The Company's £25 million three year multicurrency loan facility with Scotiabank expired in December 2016. The facility was renewed with Scotiabank at the level of £40 million, with the option of further increasing the facility to £60 million. In agreement with the Board, the investment managers increased gearing during the year and it stood at 5% at the year end. Gearing remains one of the key benefits of the closed end structure of investment trusts and, if implemented well, can enhance returns to shareholders. The investment management team has developed a model to assist with gearing decisions and the signals from the model are discussed with Directors at each Board meeting.

Board of Directors

As previously reported, I will retire at the conclusion of the forthcoming Annual General Meeting. I have had the privilege of serving on the Board of JPMorgan Asian Investment Trust since 1997 and although the Company has faced some challenging periods during my tenure, I am pleased to be leaving the Board with a strong investment team in charge, much improved performance and a dedicated Board of Directors to take the Company forward. I would like to thank shareholders, my fellow Directors and the team at JPMorgan for their many years of support.

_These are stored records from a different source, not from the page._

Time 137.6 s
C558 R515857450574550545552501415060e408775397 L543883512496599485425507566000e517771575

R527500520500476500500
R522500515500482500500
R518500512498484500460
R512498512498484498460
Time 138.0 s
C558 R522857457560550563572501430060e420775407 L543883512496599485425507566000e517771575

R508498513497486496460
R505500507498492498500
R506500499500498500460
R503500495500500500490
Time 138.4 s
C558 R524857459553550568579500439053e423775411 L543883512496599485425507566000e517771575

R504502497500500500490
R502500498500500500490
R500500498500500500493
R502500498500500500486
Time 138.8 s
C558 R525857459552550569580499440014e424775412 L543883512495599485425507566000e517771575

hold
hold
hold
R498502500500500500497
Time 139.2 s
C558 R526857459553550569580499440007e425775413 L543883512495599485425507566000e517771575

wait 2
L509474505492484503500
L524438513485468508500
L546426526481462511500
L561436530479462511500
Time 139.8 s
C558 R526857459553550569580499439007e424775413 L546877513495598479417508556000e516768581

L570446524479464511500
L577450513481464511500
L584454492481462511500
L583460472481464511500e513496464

I am delighted that Bronwyn Curtis, a Director since 2013, will be appointed Chairman upon my retirement, subject to her reappointment by shareholders at the Annual General Meeting.

Having served as a Director since 2009, James Strachan has decided also to retire at the forthcoming Annual General Meeting. I thank James for his strong contribution to the deliberations of the Board during his tenure and wish him well for the future.

The implementation of the Company's succession plan to refresh the Board has continued with the appointment of Peter Moon as a Director from 3rd August 2016. Peter has a strong background in investment management, notably as the former chief investment officer of the Universities Superannuation Scheme. He will stand for reappointment at the Annual General Meeting and I look forward to introducing him to shareholders at this event.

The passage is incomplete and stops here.